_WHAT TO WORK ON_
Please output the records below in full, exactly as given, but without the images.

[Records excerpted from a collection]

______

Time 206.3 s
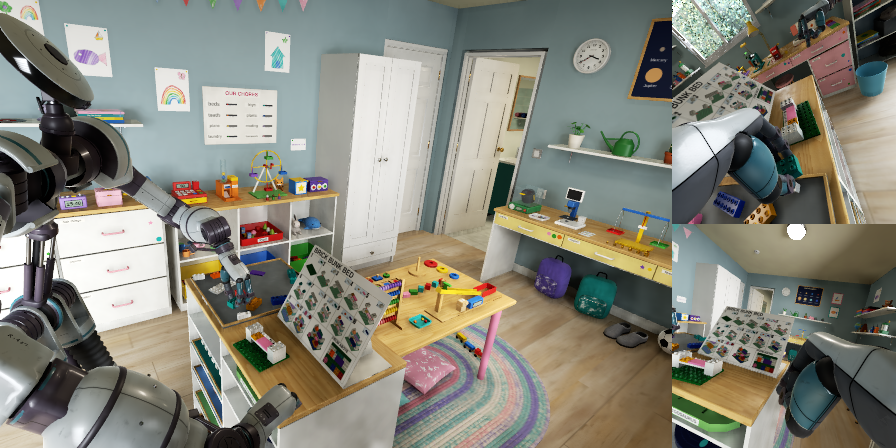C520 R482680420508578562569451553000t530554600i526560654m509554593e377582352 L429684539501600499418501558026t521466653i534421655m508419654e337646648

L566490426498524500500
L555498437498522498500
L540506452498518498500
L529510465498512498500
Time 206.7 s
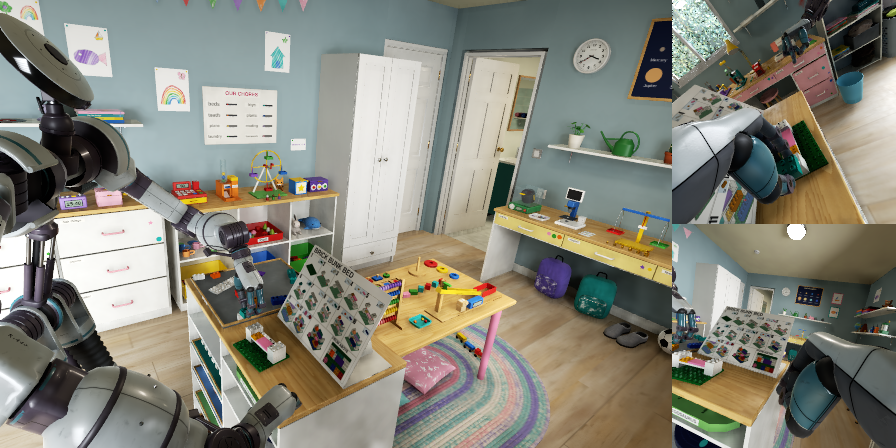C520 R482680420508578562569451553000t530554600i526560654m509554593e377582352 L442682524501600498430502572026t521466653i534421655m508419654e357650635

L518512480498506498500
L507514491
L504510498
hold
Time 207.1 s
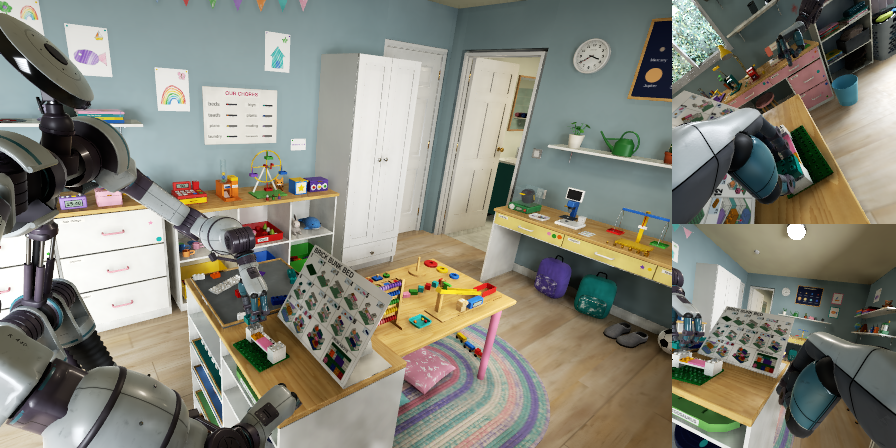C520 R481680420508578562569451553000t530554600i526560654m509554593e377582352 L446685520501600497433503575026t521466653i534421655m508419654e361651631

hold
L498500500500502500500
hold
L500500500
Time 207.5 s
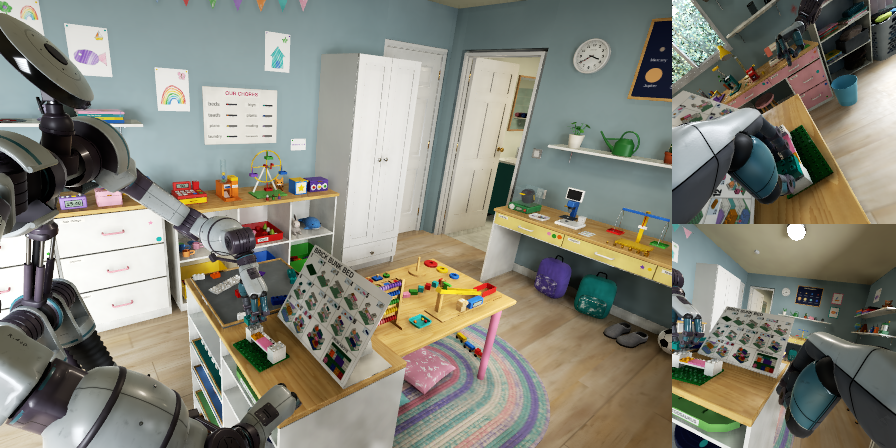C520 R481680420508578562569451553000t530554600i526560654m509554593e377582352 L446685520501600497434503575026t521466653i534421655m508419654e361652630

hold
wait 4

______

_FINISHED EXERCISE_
Time 206.3 s
C520 R482680420508578562569451553000t530554600i526560654m509554593e377582352 L429684539501600499418501558026t521466653i534421655m508419654e337646648

L566490426498524500500
L555498437498522498500
L540506452498518498500
L529510465498512498500
Time 206.7 s
C520 R482680420508578562569451553000t530554600i526560654m509554593e377582352 L442682524501600498430502572026t521466653i534421655m508419654e357650635

L518512480498506498500
L507514491
L504510498
hold
Time 207.1 s
C520 R481680420508578562569451553000t530554600i526560654m509554593e377582352 L446685520501600497433503575026t521466653i534421655m508419654e361651631

hold
L498500500500502500500
hold
L500500500
Time 207.5 s
C520 R481680420508578562569451553000t530554600i526560654m509554593e377582352 L446685520501600497434503575026t521466653i534421655m508419654e361652630

hold
wait 4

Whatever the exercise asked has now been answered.